Acórdão do Supremo Tribunal de Justiça
Processo:
039427
Nº Convencional: JSTJ00022768
Relator: MENDES PINTO
Descritores: EXECUÇÃO DA PENA DE PRISÃO
SENTENÇA
TRÂNSITO EM JULGADO
INIMPUTABILIDADE
RÉU
DOENÇA MENTAL
Nº do Documento: SJ198804270394273
Data do Acordão: 04/27/1988
Votação: UNANIMIDADE
Texto Integral: S
Privacidade: 1
Meio Processual: REC PENAL.
Decisão: AUTORIZADA A REVISÃO.
Área Temática: DIR PROC PENAL.
Legislação Nacional: CPP29 ARTIGO 673 N4 N5.
Sumário : Enquadra-se no n. 4 do artigo 673 do Código de Processo Penal, a hipótese de, durante a execução da pena, se terem levantado suspeitas sob o estado mental do réu, confirmada por sentença transitada em julgado que o declarou inimputável para o crime por que foi condenado.
Decisão Texto Integral: Acordam no Supremo tribunal de Justiça:
O réu A, com os sinais dos autos, foi condenado por sentença transitada em julgado poferida pelo Tribunal da comarca de Vila do Conde e pela prática do crime previsto e punido pelo artigo 277 do Código Penal.
Durante a execução da pena levantaram-se suspeitas sobre o seu estado mental, e, realizado o seu exame médico-forense, foi proferida sentença, também transitada em julgado - folhas 18 do apenso do incidente de alienação mental - que o declarou inimputável para o crime por que foi condenado.
Com tais fundamentos e considerando que se durante a audiência de julgamento houvesse conhecimento do estado mental do réu à data da prática dos factos que lhe foram imputados, teria o mesmo sido julgado irresponsável pelo crime e absolvido da pena, requereu o Digno Agente do Ministério Público dessa comarca revisão daquela primeira sentença.
Remetidos os autos a este Supremo Tribunal, aqui o Ex.mo Procurador-Geral Adjunto emitiu o seu douto parecer de folhas 6 no sentido de dever ser autorizada a revisão.
Corridos os vistos legais, vêm agora os autos para decidir.
E decidindo:
Vem, pois, requerida a revisão da sentença condenatória do réu A com fundamento no n. 5 do artigo 673 do Código de Processo Penal e, tendo-se levantado suspeitas durante a execução da pena em que havia sido condenado, ter ele vindo a ser declarado inimputável para o crime por que fora condenado.
Efectivamente, o exame médico-forense a que ele foi submetido e cujo relatório consta de folhas 13 dos autos apensos, devidamente aprovado pelo Conselho Médico-Legal - folhas 17 do mesmo apenso - concluiu que o "réu sofre de doença psiquiátrica de evolução prolongada (psicose dissociativa); que é inimputável para o crime em questão; que não oferece perigosidade imediata e que justifica tratamento regular e frequente".
E a folhas 18 do apontado apenso foi decidido com trânsito em julgado que o réu é inimputável para o crime por que foi condenado.
Do exposto resulta a irresponsabilidade do mesmo réu com referência a esse crime e a legalidade da requerida revisão.

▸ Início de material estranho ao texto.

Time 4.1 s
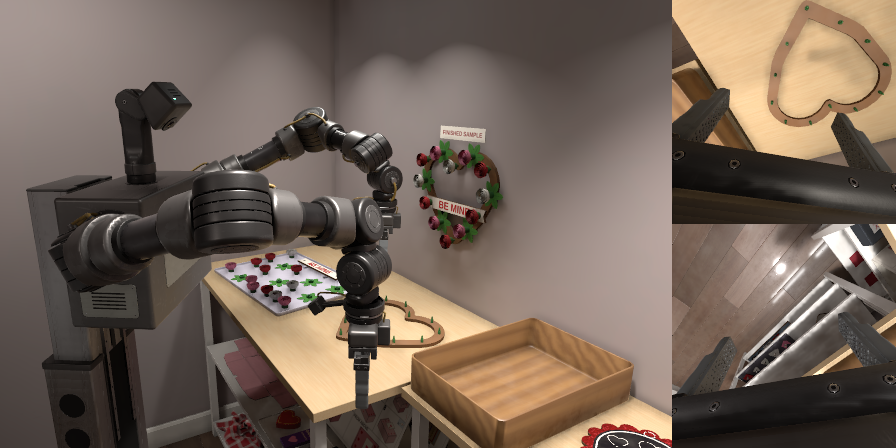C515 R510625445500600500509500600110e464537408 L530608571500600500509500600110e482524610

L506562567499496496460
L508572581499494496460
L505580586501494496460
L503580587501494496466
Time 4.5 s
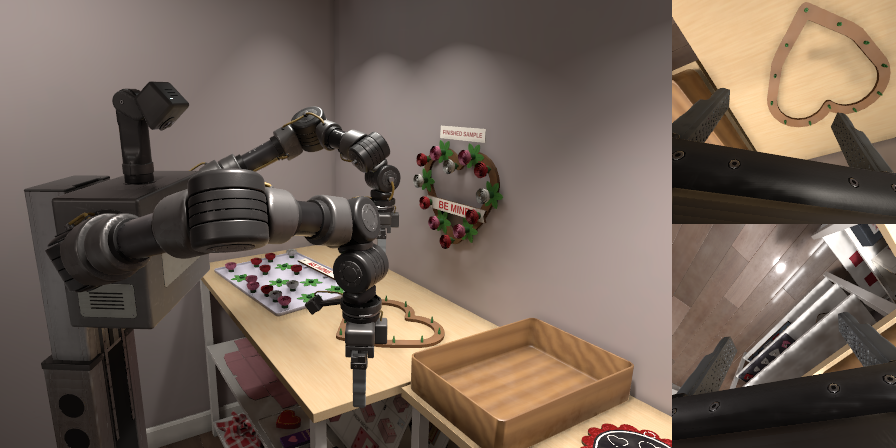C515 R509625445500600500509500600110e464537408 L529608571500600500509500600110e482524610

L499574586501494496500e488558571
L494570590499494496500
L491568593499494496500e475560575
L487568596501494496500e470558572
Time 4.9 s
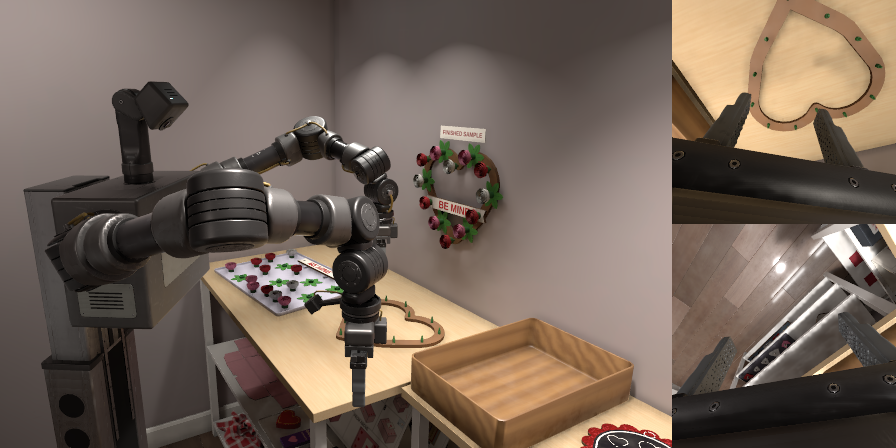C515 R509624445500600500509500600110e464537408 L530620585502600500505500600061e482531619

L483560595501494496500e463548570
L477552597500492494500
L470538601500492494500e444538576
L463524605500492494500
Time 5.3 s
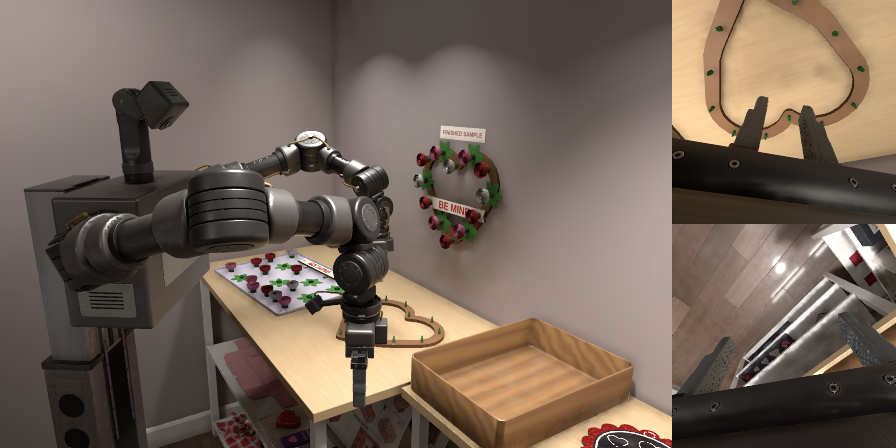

Só que, como se disse acima, o Digno requerente apoia-se no n. 5 do aludido normativo, cuja doutrina parece não se adequar à hipótese vertente.
Na verdade dispõe ele que poderá ser revista uma sentença com trânsito em julgado, "quando, por exame médico-forense feito em qualquer réu que esteja cumprindo pena e, por quaisquer outras diligências necessárias, se mostrar que a sua falta de integridade mental poderia ter determinado a irresponsabilidade pela infracção por que foi condenado".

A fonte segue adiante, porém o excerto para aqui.